I used to hate that shit. Real talk.
But like I said, people change, and for some strange reason, I've actually got something nice to say about him today (even though his sexcapades are pissing me off right now).
Despite all the horizontal mambo, I'm grateful he figured out a place for me to stay. If he hadn't helped me out, I'd probably still be stuck in San Francisco which definitely would've driven me crazy. So I guess I'm grateful to him, even though shacking up at Caleigh's bungalow again wasn't exactly my first choice...for obvious reasons.

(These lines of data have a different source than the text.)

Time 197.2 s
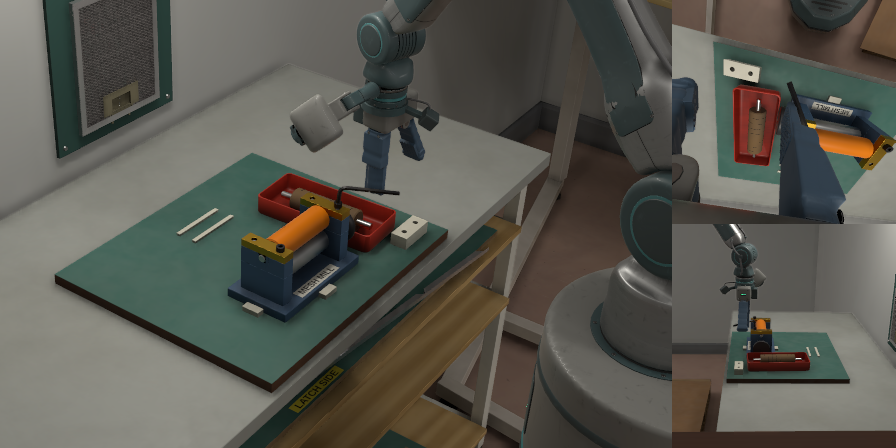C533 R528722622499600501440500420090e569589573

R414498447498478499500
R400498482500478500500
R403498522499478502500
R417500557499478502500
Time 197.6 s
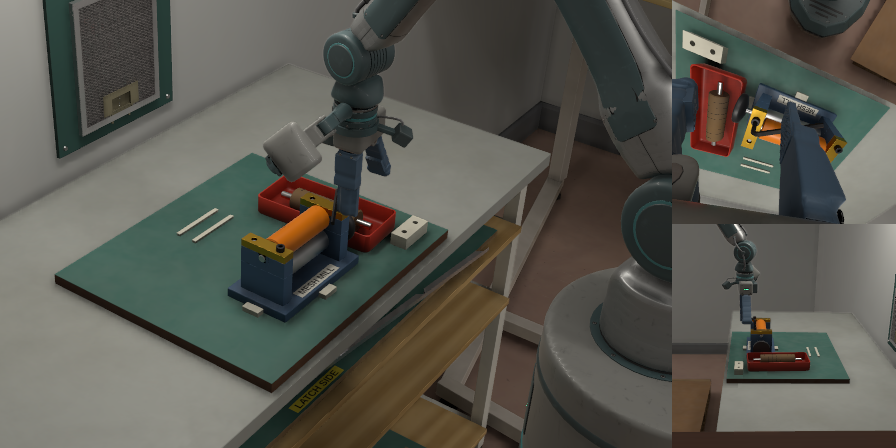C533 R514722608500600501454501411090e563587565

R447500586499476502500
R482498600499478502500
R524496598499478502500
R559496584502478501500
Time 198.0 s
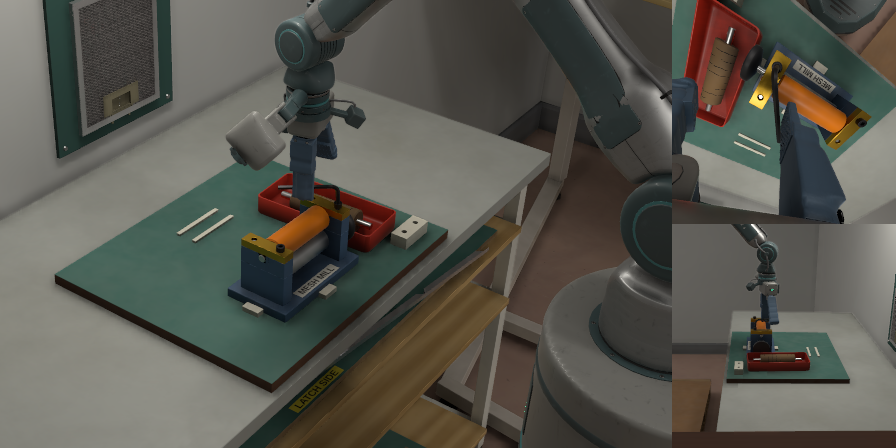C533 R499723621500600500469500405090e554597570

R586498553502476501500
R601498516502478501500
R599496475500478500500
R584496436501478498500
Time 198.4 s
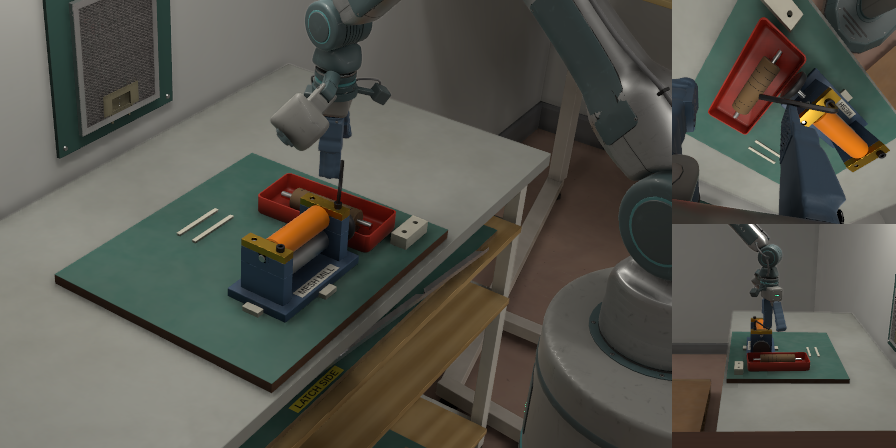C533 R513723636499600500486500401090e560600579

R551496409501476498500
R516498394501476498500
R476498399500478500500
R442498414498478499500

But now that I'm moving on to bigger, better things, I think I'm genuinely gonna miss living here.
The thing is, the second we moved back to LA together, I thought we'd be crashing with the guys on his swim team.
I wasn't exactly ready to jump back into the space me and Alex used to share, so I thought a little hang out time with his friends would've been good for the both of us.
But Tanner's fucking hopeless.
The second we pulled off the freeway, he drove straight to Caleigh's and begged her to take him back.
I'm not even that lame, Dan.
She wouldn't even let him in the house for the first few weeks.
Watching him plead with her was hilarious.
Tanner never begs for anything--ever.
So I may or may not have filmed a couple of the "let's get back together" speeches he gave on her doorstep.
He's definitely crying in more than one of them.
Talk about future blackmail material.
Anyway, when groveling didn't work, the guy spent like two-hundred bucks on flowers, stalked all her friends, and got all the chicks on her surf team plus the dudes on his swim team to help him serenade her into forgiving him.
She's been "forgiving" him ever since.
It's not that I'm jealous that he's having awesome sex twenty-four seven while all I can pop these days are pity boners.
Do you have any idea what it's like to jack off to the sound of sex you wish you were having?
It's sad, Dan.
Not only that, I'm beating it to the sound of my own brother getting it on.
Is that weird?
I feel like that's weird.
You know what?
Don't answer that.
Look, if there's a bright side to all this weirdness, at least I'm not sleeping around like I used to.
I'm not sleeping around at all which is probably normal for you, but it's major for someone like me.
I still think about it all the time though.
Like, all the time.
And it makes things hard sometimes.
Literally.
I think life would be a hell of a lot easier if Tanner and Caleigh weren't boning each other against every wall, countertop, and shower in this house.
Especially today.
Today's a big deal for me, Dan.
I'd tell you why, but a man's entitled to his secrets ;)
Let's just say I'm a big believer in second chances, and if I play my cards right, today'll be mine.